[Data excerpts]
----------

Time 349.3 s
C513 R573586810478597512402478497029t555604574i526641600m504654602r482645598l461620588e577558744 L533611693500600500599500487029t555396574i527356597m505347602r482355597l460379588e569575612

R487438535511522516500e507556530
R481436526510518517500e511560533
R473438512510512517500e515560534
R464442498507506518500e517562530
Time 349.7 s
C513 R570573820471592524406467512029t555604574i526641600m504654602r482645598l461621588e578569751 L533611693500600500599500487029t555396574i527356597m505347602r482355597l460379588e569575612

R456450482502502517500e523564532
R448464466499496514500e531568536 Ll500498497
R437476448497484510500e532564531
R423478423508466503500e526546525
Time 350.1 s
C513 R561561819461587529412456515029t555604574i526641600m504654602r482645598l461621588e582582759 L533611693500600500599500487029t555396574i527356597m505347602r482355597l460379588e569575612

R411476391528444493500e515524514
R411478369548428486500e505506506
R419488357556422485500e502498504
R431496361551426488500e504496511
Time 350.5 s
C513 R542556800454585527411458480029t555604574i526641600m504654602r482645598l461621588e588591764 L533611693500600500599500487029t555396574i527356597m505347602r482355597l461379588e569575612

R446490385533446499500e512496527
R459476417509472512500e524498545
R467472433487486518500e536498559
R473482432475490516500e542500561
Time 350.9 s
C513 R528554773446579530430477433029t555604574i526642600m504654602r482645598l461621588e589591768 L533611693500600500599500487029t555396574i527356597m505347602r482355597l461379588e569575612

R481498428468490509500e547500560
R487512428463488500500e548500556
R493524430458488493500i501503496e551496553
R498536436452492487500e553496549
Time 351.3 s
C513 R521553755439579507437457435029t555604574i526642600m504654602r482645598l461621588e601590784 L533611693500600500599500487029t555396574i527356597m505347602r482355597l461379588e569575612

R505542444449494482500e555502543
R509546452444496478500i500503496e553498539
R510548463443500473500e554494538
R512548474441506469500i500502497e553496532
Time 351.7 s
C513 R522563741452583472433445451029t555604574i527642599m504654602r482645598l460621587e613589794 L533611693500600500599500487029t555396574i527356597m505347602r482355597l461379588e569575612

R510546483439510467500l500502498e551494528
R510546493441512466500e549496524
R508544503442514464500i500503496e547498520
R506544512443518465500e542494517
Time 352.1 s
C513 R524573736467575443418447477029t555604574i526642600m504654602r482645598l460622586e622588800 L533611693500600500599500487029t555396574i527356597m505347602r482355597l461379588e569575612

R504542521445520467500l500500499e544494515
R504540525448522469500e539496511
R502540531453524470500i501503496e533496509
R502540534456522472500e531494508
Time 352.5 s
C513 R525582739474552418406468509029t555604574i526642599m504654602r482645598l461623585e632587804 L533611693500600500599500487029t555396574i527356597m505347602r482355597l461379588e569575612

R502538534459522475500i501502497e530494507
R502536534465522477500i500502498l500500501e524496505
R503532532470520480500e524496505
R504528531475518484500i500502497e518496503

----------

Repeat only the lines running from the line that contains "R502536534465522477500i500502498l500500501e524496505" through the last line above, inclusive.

R502536534465522477500i500502498l500500501e524496505
R503532532470520480500e524496505
R504528531475518484500i500502497e518496503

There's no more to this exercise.